Il s’agit d’une couche datant du Mésolithique, période située vers 9000 ans avant notre ère et ayant livré sur quelques mètres et une largeur de 10 à 20 cm seulement, soit moins de 2 m², un riche matériel en silex, ce qui est classique pour cette période et a déjà été rencontré au Grognon, mais surtout nombre d’ossements animaux et de restes végétaux dans un état de préservation rarissime pour la Belgique : os de cerf, de sanglier, d’auroch provenant d’au moins 33 individus et dont certains portent des traces de découpe, nombreux fragments de branches et de végétaux divers, dont des noisettes entières ou ayant été consommées.

Un morceau de bois façonné fait également partie des découvertes, de même qu’une mandibule de chien, éléments très rares pour la période. Plus exceptionnelle encore est la découverte d’un ossement humain, en l’occurrence le fémur gauche incomplet d’un individu adulte. Son appartenance au niveau préhistorique doit encore être assurée, mais si elle se confirme, découvrir un os humain dans un tel contexte de préservation est à ce jour tout à fait unique et pose une série de questions tout à fait passionnantes, à commencer par la raison de sa présence à cet endroit, qui reste un mystère à ce stade. Que ce soit en Belgique ou au-delà, le potentiel scientifique de cette découverte est considérable, d’autant que le niveau semble avoir été peu perturbé depuis sont abandon il y a 9000 ans, comme en atteste un remontage effectué entre deux éléments de silex abandonnés sur le site par un tailleur.

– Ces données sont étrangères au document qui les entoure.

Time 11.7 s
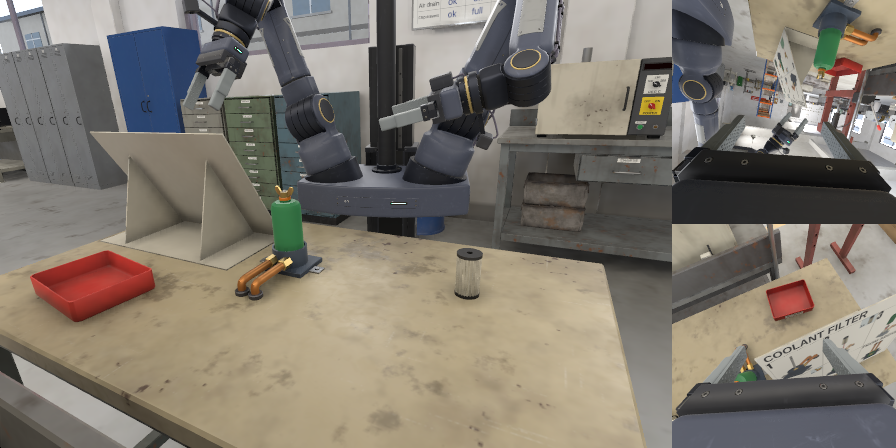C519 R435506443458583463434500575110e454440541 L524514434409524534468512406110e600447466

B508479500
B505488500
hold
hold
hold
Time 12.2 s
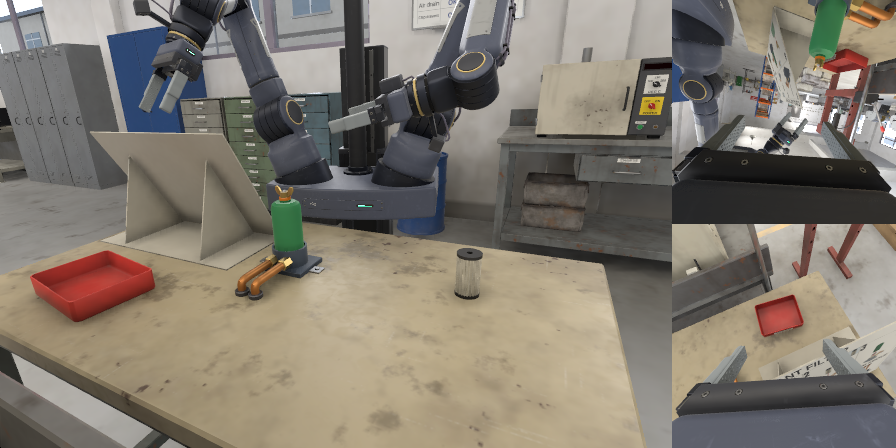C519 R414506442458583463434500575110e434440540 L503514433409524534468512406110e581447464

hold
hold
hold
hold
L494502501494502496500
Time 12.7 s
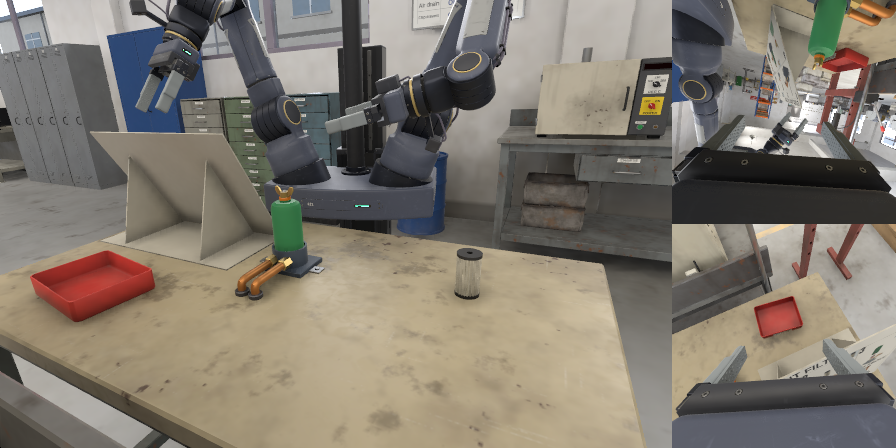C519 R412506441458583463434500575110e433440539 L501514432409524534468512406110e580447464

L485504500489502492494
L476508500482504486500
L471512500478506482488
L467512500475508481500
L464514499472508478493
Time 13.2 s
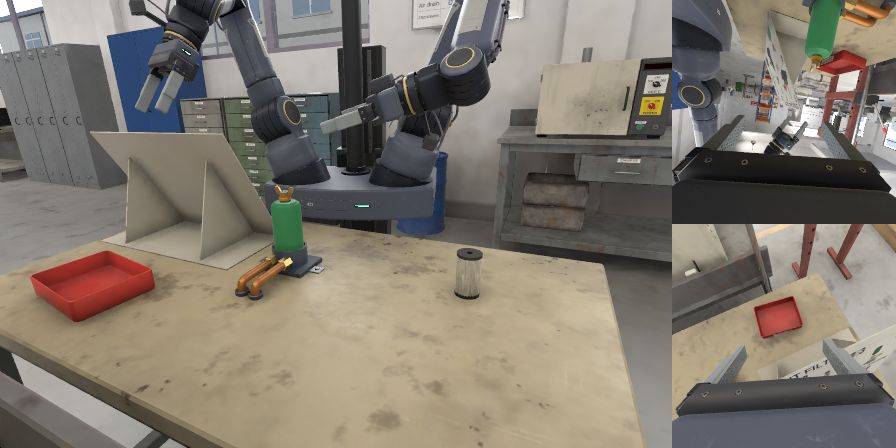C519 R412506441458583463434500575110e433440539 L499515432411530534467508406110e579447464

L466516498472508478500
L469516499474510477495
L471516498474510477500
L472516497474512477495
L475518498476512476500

Ce remontage démontre que ces éléments sont restés proches l’un de l’autre après l’abandon du site et ce durant les millénaires qui nous séparent de la dernière occupation du lieu.

Par conséquent, en accord avec le Concessionnaire, son entrepreneur principal et la Ville de Namur, il a été décidé, après avoir descendu une grue dans l’excavation, de dégager le niveau recelant les vestiges préhistoriques, d’abord mécaniquement, puis manuellement.

Il faut ici remercier le Concessionnaire, Interparking, qui a accepté de financer les terrassements mécaniques qui ont permis d’atteindre la couche préhistorique sur une superficie de 70 m², soit un bon tiers de la superficie encore disponible.

Les fouilles en cours, qui se dérouleront en février et en mars, permettront de mieux comprendre l’organisation du campement et de préciser quels étaient les ressources en nourriture et en matières première recherchées au Grognon par ses occupants, de même que les modalités de leur mise en œuvre il y a près de 10.000 ans.